Браток Гонза, закрывая стальные ворота особняка, наверное, проводил нас удивленным взглядом, хотя, честно говоря, я этого не видел – смотрел на стремительно набегающий на ветровое стекло город. Шипастого шара на куполе храма не было, а сам купол был скособочен и похож на раздавленную елочную игрушку.
– Аав Кистеперый, мой здешний пращур, снова взялся за свой кистень, – почти беззвучно сказала моя спутница.
Но осталась, чуть мигая,
Вкось прибитая звезда,
Я просил сестру, рыдая,
Выпрямить ее тогда.
Редьярд Киплинг. LA NUIT BLANCHE
Утром на рынке города Зарайска было солнечно и людно.
Нас сюда привез незнакомый пожилой братан, скромно представившийся Димсоном.
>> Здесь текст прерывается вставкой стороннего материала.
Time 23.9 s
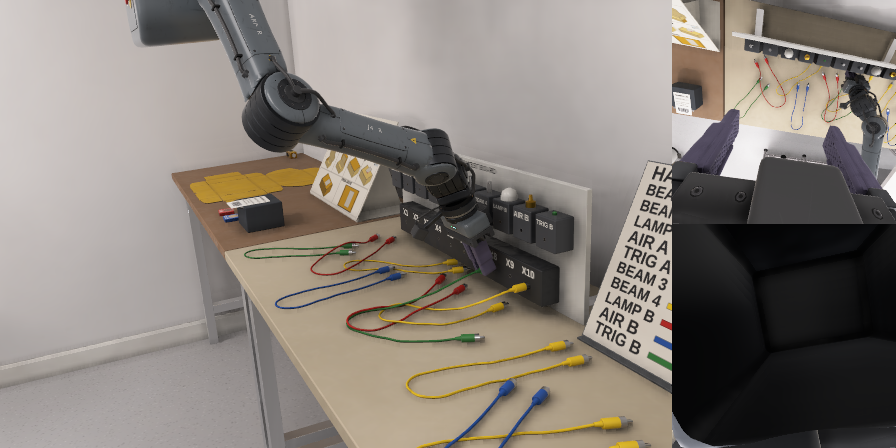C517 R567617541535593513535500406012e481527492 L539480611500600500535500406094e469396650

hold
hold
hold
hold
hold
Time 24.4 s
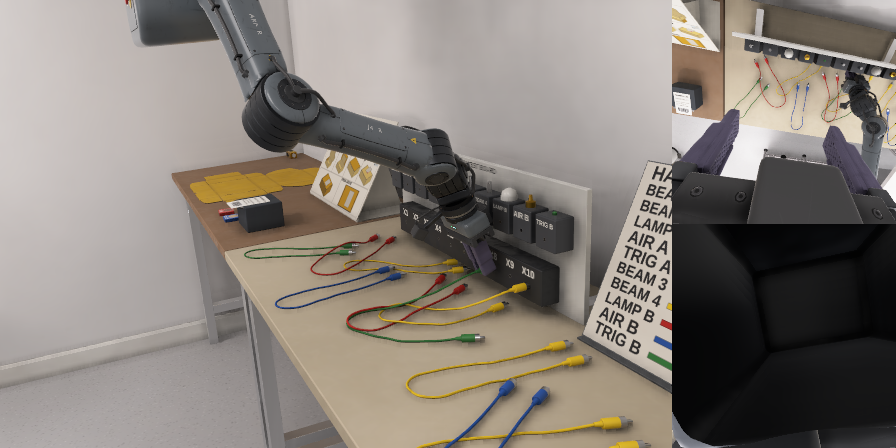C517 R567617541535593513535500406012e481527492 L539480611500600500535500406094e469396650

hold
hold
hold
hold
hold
На вопрос, где наш старый приятель симпатяга Гонсалес, Димсон ответил, что у братана Гонзы важное дело и что по магазинам повезет нас он, Димсон, потому что у него есть немного свободного времени, а кроме того – врожденный вкус. После чего словоохотливый Димсон гордо сообщил нам, что в плане шмоток с ним советуются все самые крутые телки города, так что все будет ништяк и мы можем не беспокоиться. Глядя на здоровенные золотые «гайки» на пальцах и кожаный смокинг в сочетании с широченными клетчатыми штанами – в память о бурной молодости, объяснил Димсон, – в это можно было поверить. Модник наш сопровождающий был тот еще. Но, как выяснилось, не просто модник. Димсон был очень деловой браток и крышевал местный оборонный завод.
– До меня у них там был натуральный беспредел, – говорил он, небрежно бросая свою тачку между тяжелыми фурами, идущими, видимо, транзитом. – Начальство и вояки пилили между собой бабки как хотели, а простым работягам, ну, там, всяким инженерам, слесарюгам и прочим, даже опилок от тех бабок не доставалось. Ну, я быстро с ними разобрался, так что теперь все довольны, а если у кого какие обиды – так вот он я, Димсон, всегда открыт для общения с трудовым народом… – Стране стволы нужны? – риторически спрашивал он, лихо сворачивая на боковую улицу. – Правильно, нужны, потому что безоружную страну всякие разные добрые соседи сразу высосут досуха, как алкаши дармовой пузырь. Соседи – они вежливые, покудова ты при стволе, а если у тебя ствола нет, а у них есть, тогда – кранты всей дипломатии. Братве стволы нужны? Правильно, нужны! Потому что браток без ствола не браток, а так, обычный гражданин. И даже ментам стволы нужны, хотя бы для понта. Правильно я говорю? Меня братва поставила на завод – я отвечаю. Все путём.
Судя по слитному реву скорострельных пушек, доносившемуся со стороны аккуратных заводских корпусов, крыша у военного завода не протекала и уж тем более съезжать никуда не собиралась. О судьбе бывшего руководства предприятия я спрашивать не стал. И так все было ясно.
– Вы вот, артисты, – снова обратился он к нам, – будете местные таланты крышевать, чтобы не хуже, чем в столице. А то у нас талантов много, а крышевать их некому. Бабок вам дадим, не бойтесь!
– А чего же мы тогда на рынке делаем? – улучив момент, когда Димсон прервался и закурил, спросил я. – Нам на рынке, что ли, таланты искать?
– А испытательный срок? – резонно ответил Димсон. – Кроме того, рынок – место, можно сказать, почетное, все мы когда-то с рынка начинали. Да и вас народ сначала узнать должен, а уж потом решать – уважать или как.